From: Patrick Bellasi
Date: Thu Jan 24 2019 - 11:00:17 EST


On 24-Jan 16:12, Peter Zijlstra wrote:
> On Thu, Jan 24, 2019 at 12:38:35PM +0000, Patrick Bellasi wrote:
> > On 24-Jan 12:30, Patrick Bellasi wrote:
> > > On 23-Jan 21:11, Peter Zijlstra wrote:
> > > > On Wed, Jan 23, 2019 at 02:40:11PM +0000, Patrick Bellasi wrote:
> > > > > On 23-Jan 11:49, Peter Zijlstra wrote:
> > > > > > On Tue, Jan 15, 2019 at 10:15:06AM +0000, Patrick Bellasi wrote:
> >
> > [...]
> >
> > > > I'm thikning that if we haz a single bit, say:
> > > >
> > > > struct uclamp_se {
> > > > ...
> > > > unsigned int changed : 1;
> > > > };
> > > >
> > > > We can update uclamp_se::value and set uclamp_se::changed, and then the
> > > > next enqueue will (unlikely) test-and-clear changed and recompute the
> > > > bucket_id.
> > >
> > > This mean will lazy update the "requested" bucket_id by deferring its
> > > computation at enqueue time.
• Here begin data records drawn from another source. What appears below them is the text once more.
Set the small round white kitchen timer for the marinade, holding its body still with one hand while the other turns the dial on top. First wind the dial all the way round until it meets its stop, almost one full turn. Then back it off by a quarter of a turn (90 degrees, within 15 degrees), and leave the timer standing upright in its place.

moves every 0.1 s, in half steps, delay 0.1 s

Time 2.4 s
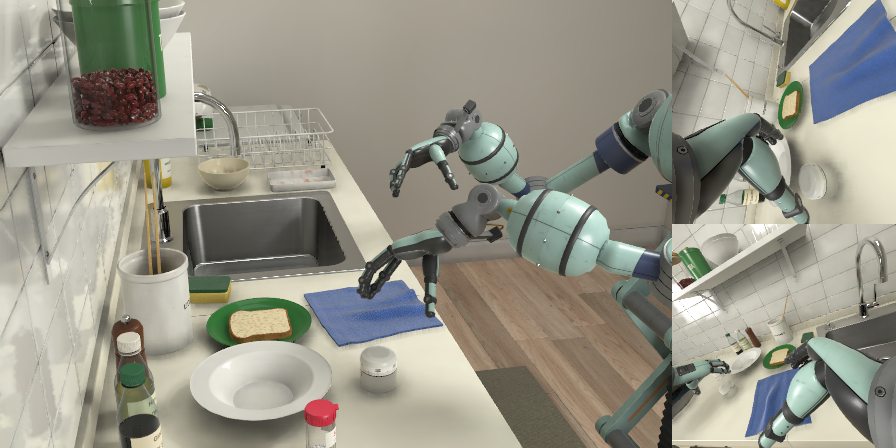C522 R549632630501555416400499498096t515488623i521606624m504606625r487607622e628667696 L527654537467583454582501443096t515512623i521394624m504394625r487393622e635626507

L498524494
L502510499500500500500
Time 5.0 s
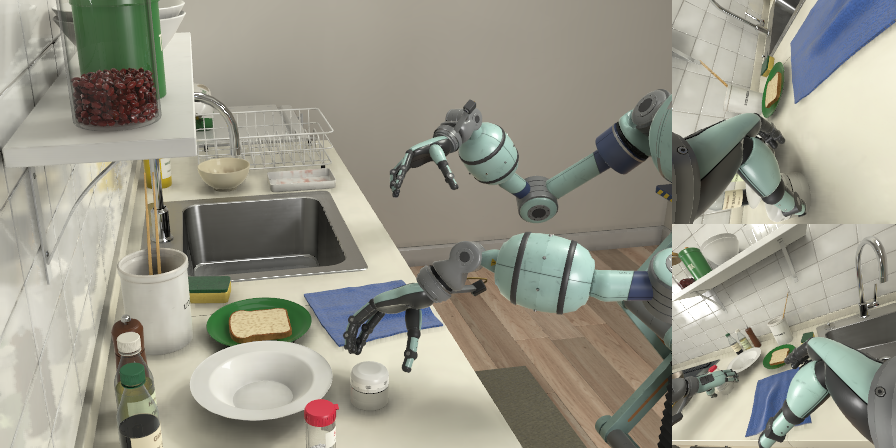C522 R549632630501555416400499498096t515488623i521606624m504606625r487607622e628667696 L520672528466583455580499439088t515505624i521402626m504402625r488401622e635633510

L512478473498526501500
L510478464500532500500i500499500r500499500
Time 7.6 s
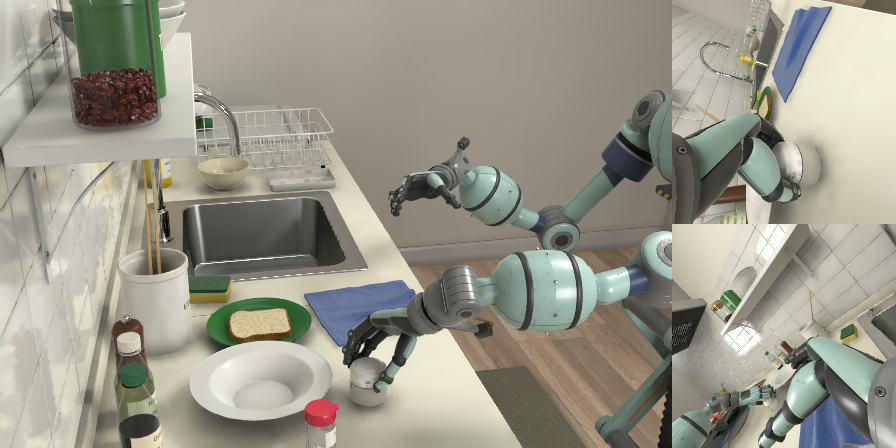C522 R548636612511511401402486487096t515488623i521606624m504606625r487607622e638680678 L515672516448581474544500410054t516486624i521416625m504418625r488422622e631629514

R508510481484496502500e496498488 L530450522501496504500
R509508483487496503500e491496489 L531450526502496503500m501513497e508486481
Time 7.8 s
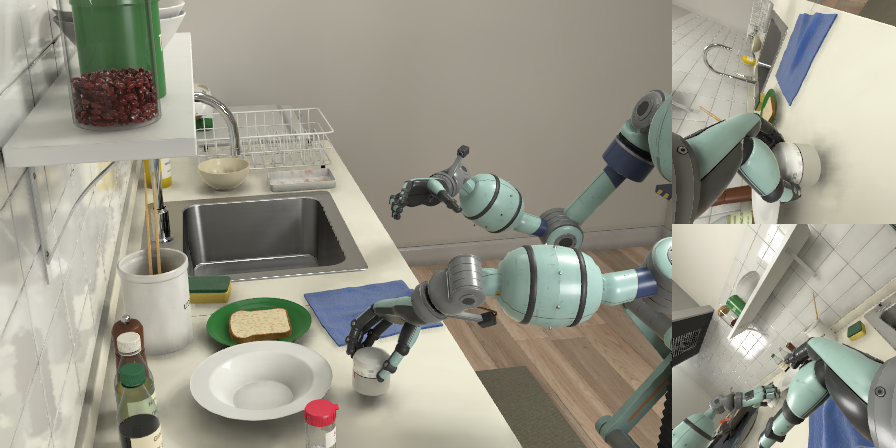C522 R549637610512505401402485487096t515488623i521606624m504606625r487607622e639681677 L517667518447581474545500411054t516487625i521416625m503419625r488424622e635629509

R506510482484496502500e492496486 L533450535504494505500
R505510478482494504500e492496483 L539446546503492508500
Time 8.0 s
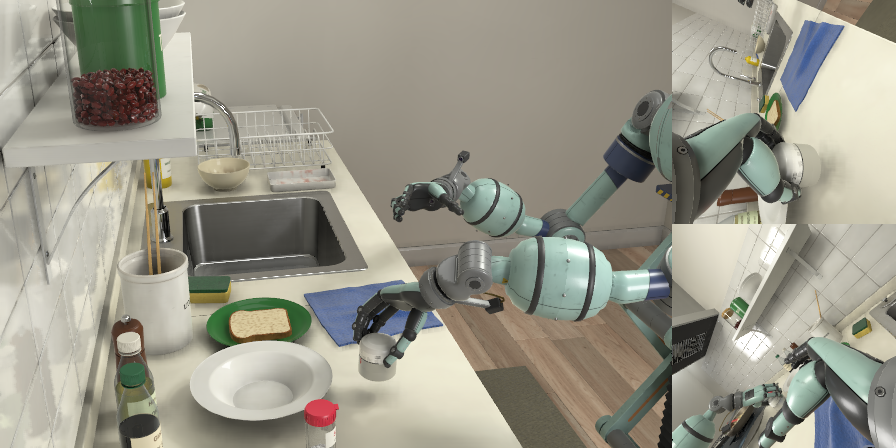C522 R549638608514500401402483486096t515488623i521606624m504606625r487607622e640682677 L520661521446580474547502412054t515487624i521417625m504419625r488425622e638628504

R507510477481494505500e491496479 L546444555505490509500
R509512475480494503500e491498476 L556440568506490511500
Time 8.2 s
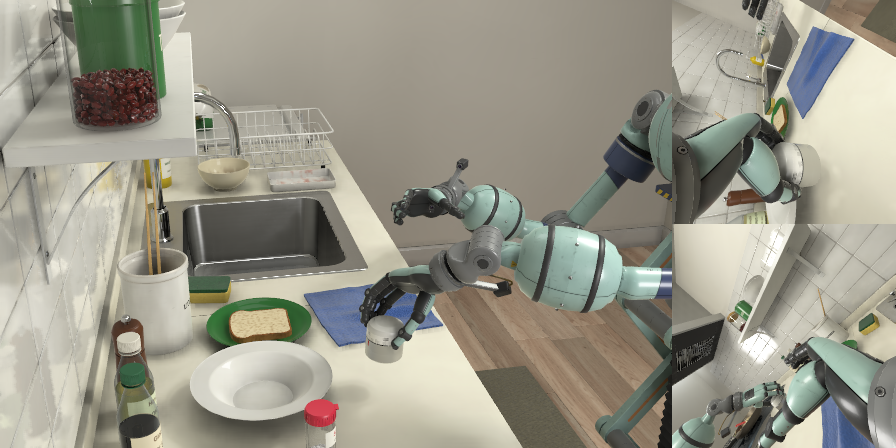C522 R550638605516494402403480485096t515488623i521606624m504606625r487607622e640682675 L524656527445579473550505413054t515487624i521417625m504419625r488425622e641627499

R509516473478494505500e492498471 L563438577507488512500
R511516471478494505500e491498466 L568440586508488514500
Which saves us a copy of the bucket_id,
> > > i.e. we will have only the "effective" value updated at enqueue time.
> > >
> > > But...
> > >
> > > > Would that not be simpler?
> > >
> > > ... although being simpler it does not fully exploit the slow-path,
> > > a syscall which is usually running from a different process context
> > > (system management software).
> > >
> > > It also fits better for lazy updates but, in the cgroup case, where we
> > > wanna enforce an update ASAP for RUNNABLE tasks, we will still have to
> > > do the updates from the slow-path.
> > >
> > > Will look better into this simplification while working on v7, perhaps
> > > the linear mapping can really help in that too.
> >
> > Actually, I forgot to mention that:
> >
> > uclamp_se::effective::{
> > value, bucket_id
> > }
> >
> > will be still required to proper support the cgroup delegation model,
> > where a child group could be restricted by the parent but we want to
> > keep track of the original "requested" value for when the parent
> > should relax the restriction.
> >
> > Thus, since effective values are already there, why not using them
> > also to pre-compute the new requested bucket_id from the slow path?
>
> Well, we need the orig_value; but I'm still not sure why you need more
> bucket_id's. Also, retaining orig_value is already required for the
> system limits, there's nothing cgroup-y about this afaict.

Sure, the "effective" values are just a very convenient way (IMHO) to
know exactly which value/bucket_id is currently in use by a task while
keeping them well separated from the "requested" values.

So, you propose to add "orig_value"... but the end effect will be the
same... it's just that if we look at uclamp_se you have two dual
information:

A) whatever a task or cgroup "request" is always in:

uclamp_se::value
uclamp_se::bucket_id

B) whatever a task or cgroup "gets" is always in:

uclamp_se::effective::value
uclamp_se::effective::bucket_id

I find this partitioning useful and easy to use:

1) the slow-path updates only data in A

2) the fast-path updates only data in B
by composing A data in uclamp_effective_get() @enqueue time.

--
#include <best/regards.h>

Patrick Bellasi